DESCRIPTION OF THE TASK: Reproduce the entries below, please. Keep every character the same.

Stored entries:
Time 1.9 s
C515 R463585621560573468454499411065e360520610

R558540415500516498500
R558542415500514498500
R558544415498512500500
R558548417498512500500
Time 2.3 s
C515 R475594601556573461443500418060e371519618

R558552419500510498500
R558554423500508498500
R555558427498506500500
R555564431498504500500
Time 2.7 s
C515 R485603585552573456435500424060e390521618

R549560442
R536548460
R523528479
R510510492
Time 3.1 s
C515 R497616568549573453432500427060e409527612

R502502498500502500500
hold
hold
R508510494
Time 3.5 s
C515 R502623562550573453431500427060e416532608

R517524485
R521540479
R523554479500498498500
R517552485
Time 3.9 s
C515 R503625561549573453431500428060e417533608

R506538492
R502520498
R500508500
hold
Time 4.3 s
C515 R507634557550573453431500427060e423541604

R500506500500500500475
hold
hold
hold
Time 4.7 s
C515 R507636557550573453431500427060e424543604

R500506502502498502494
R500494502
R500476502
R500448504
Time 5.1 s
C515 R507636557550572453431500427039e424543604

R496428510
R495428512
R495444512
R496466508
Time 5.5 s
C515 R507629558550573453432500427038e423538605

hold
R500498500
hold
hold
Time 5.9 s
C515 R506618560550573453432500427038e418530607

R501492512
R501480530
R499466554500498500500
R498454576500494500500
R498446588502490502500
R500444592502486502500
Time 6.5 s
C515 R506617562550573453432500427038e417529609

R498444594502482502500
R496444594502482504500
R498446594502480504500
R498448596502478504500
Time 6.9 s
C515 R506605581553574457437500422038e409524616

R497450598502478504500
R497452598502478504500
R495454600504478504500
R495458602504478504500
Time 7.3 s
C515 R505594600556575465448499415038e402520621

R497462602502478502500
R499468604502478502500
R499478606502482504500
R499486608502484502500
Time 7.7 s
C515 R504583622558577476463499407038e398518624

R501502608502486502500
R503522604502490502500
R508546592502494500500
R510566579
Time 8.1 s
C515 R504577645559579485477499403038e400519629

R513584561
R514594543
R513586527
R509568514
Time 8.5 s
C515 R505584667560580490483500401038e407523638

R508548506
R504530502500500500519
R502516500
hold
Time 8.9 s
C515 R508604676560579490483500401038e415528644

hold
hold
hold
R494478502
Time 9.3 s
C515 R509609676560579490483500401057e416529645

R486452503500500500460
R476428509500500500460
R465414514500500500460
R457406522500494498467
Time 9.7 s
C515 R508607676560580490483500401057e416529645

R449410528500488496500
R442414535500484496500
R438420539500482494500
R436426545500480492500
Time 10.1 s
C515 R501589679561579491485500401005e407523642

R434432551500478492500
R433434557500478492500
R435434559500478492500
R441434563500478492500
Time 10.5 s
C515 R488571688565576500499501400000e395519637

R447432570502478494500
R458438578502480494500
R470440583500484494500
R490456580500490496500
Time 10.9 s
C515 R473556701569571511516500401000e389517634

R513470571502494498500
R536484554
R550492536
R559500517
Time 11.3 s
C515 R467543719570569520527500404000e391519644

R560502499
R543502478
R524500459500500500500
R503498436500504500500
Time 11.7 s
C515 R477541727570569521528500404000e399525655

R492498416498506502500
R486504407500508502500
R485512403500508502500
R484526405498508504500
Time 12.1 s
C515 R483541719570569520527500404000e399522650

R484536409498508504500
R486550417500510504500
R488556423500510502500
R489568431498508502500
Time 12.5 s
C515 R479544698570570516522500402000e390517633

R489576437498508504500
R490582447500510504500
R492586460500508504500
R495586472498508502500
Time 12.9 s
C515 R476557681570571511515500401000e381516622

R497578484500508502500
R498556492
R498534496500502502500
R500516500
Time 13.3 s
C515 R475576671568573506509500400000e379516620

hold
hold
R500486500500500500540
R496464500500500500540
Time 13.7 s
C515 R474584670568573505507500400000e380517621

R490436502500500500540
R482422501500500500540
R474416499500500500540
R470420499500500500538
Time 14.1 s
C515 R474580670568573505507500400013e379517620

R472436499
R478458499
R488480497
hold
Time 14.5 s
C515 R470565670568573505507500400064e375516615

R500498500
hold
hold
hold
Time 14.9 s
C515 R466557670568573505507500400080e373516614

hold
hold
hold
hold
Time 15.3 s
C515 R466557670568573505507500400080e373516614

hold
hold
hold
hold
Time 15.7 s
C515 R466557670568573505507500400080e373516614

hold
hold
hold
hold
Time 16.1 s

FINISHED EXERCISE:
Time 1.9 s
C515 R463585621560573468454499411065e360520610

R558540415500516498500
R558542415500514498500
R558544415498512500500
R558548417498512500500
Time 2.3 s
C515 R475594601556573461443500418060e371519618

R558552419500510498500
R558554423500508498500
R555558427498506500500
R555564431498504500500
Time 2.7 s
C515 R485603585552573456435500424060e390521618

R549560442
R536548460
R523528479
R510510492
Time 3.1 s
C515 R497616568549573453432500427060e409527612

R502502498500502500500
hold
hold
R508510494
Time 3.5 s
C515 R502623562550573453431500427060e416532608

R517524485
R521540479
R523554479500498498500
R517552485
Time 3.9 s
C515 R503625561549573453431500428060e417533608

R506538492
R502520498
R500508500
hold
Time 4.3 s
C515 R507634557550573453431500427060e423541604

R500506500500500500475
hold
hold
hold
Time 4.7 s
C515 R507636557550573453431500427060e424543604

R500506502502498502494
R500494502
R500476502
R500448504
Time 5.1 s
C515 R507636557550572453431500427039e424543604

R496428510
R495428512
R495444512
R496466508
Time 5.5 s
C515 R507629558550573453432500427038e423538605

hold
R500498500
hold
hold
Time 5.9 s
C515 R506618560550573453432500427038e418530607

R501492512
R501480530
R499466554500498500500
R498454576500494500500
R498446588502490502500
R500444592502486502500
Time 6.5 s
C515 R506617562550573453432500427038e417529609

R498444594502482502500
R496444594502482504500
R498446594502480504500
R498448596502478504500
Time 6.9 s
C515 R506605581553574457437500422038e409524616

R497450598502478504500
R497452598502478504500
R495454600504478504500
R495458602504478504500
Time 7.3 s
C515 R505594600556575465448499415038e402520621

R497462602502478502500
R499468604502478502500
R499478606502482504500
R499486608502484502500
Time 7.7 s
C515 R504583622558577476463499407038e398518624

R501502608502486502500
R503522604502490502500
R508546592502494500500
R510566579
Time 8.1 s
C515 R504577645559579485477499403038e400519629

R513584561
R514594543
R513586527
R509568514
Time 8.5 s
C515 R505584667560580490483500401038e407523638

R508548506
R504530502500500500519
R502516500
hold
Time 8.9 s
C515 R508604676560579490483500401038e415528644

hold
hold
hold
R494478502
Time 9.3 s
C515 R509609676560579490483500401057e416529645

R486452503500500500460
R476428509500500500460
R465414514500500500460
R457406522500494498467
Time 9.7 s
C515 R508607676560580490483500401057e416529645

R449410528500488496500
R442414535500484496500
R438420539500482494500
R436426545500480492500
Time 10.1 s
C515 R501589679561579491485500401005e407523642

R434432551500478492500
R433434557500478492500
R435434559500478492500
R441434563500478492500
Time 10.5 s
C515 R488571688565576500499501400000e395519637

R447432570502478494500
R458438578502480494500
R470440583500484494500
R490456580500490496500
Time 10.9 s
C515 R473556701569571511516500401000e389517634

R513470571502494498500
R536484554
R550492536
R559500517
Time 11.3 s
C515 R467543719570569520527500404000e391519644

R560502499
R543502478
R524500459500500500500
R503498436500504500500
Time 11.7 s
C515 R477541727570569521528500404000e399525655

R492498416498506502500
R486504407500508502500
R485512403500508502500
R484526405498508504500
Time 12.1 s
C515 R483541719570569520527500404000e399522650

R484536409498508504500
R486550417500510504500
R488556423500510502500
R489568431498508502500
Time 12.5 s
C515 R479544698570570516522500402000e390517633

R489576437498508504500
R490582447500510504500
R492586460500508504500
R495586472498508502500
Time 12.9 s
C515 R476557681570571511515500401000e381516622

R497578484500508502500
R498556492
R498534496500502502500
R500516500
Time 13.3 s
C515 R475576671568573506509500400000e379516620

hold
hold
R500486500500500500540
R496464500500500500540
Time 13.7 s
C515 R474584670568573505507500400000e380517621

R490436502500500500540
R482422501500500500540
R474416499500500500540
R470420499500500500538
Time 14.1 s
C515 R474580670568573505507500400013e379517620

R472436499
R478458499
R488480497
hold
Time 14.5 s
C515 R470565670568573505507500400064e375516615

R500498500
hold
hold
hold
Time 14.9 s
C515 R466557670568573505507500400080e373516614

hold
hold
hold
hold
Time 15.3 s
C515 R466557670568573505507500400080e373516614

hold
hold
hold
hold
Time 15.7 s
C515 R466557670568573505507500400080e373516614

hold
hold
hold
hold
Time 16.1 s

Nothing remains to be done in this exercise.